Keep in mind that Shiffrin, her mother, her coach, Mike Gay, and her sports psychologist, Loren Loberg, all said they considered the GS to be Shiffrin’s biggest challenge at these games. “I had a goal that I wanted to come to the next Olympics and be the best GS skier in the world or one of the best GS skiers,” Shiffrin said. “There’s like 15 girls whose skiing is good enough to win giant slalom.”
“The level of GS is off the charts right now,” said Eileen, who is also one of Shiffrin’s coaches. “This is a big deal for her to win this race, and I think GS is the fundamental event of alpine ski racing.”
The weather delays of recent days caused some nerves in the first run, but the quality of the field was showcased in the second half of the event. “I was watching all these girls go down in the second run and attack; everybody wanted gold,” Shiffrin told reporters. “It kind of left me no choice but to do the same thing.”
But her next gear is a move that, right now, almost no other skier in the world can make.
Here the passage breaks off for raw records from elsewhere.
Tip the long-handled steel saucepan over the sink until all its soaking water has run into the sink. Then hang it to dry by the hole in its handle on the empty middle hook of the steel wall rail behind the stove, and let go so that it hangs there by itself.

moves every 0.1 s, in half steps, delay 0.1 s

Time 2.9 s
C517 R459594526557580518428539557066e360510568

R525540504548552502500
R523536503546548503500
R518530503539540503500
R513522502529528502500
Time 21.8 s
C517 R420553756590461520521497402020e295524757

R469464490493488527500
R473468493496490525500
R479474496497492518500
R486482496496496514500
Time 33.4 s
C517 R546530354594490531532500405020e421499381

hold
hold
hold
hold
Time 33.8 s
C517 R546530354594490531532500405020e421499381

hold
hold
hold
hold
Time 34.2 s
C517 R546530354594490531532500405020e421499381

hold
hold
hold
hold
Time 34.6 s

Her work ethic is already gathering a mystique, but watching her reveals an enormous intuitive gift as well. Her lines are demanding and aggressive. She takes turns earlier and with more control. She wastes less time on her edges. She just plain looks different.
“Today I was trying really hard but I was also feeling the hill, I was feeling the mountain,” she said after her victory. “I was really letting it go as much as I could in that second run down. To get a gold medal skiing like that is really special.”
Thus far, the only thing that has been able to thwart her has been the weather. There was some thought that Shiffrin would attempt a Phelps-esque clean sweep of all the Alpine ski events: the GS, slalom, super-G, downhill and combined. But with the missed days and the new, compressed schedule — the GS, slalom and super-G will take place on back-to-back-to-back days — that ambitious goal appears to be in doubt.
“It’s hard to say being successful in multiple events is a disadvantage,” said Gay about the threat of fatigue to his pupil. “It’s daunting, but the World Cup calendar was also daunting this year, and I thought she did a great job with that.”
Shiffrin’s mother said afterward that her daughter would not compete in the super-G, but will race in the downhill, setting up a delicious showdown with Lindsey Vonn, widely regarded as the greatest female skier in history.
Vonn, 33, will not be looking to pass the torch. Her 81 World Cup wins put her just five off the all-time record of Ingemar Stenmark. But Vonn had only seven of those victories before she turned 23. Shiffrin, who turns 23 in March, already has 41 World Cup wins. Alpine skiing is an attritional, dangerous sport, and there are no guarantees that Shiffrin will eclipse Vonn.
Right now, though, it feels inevitable.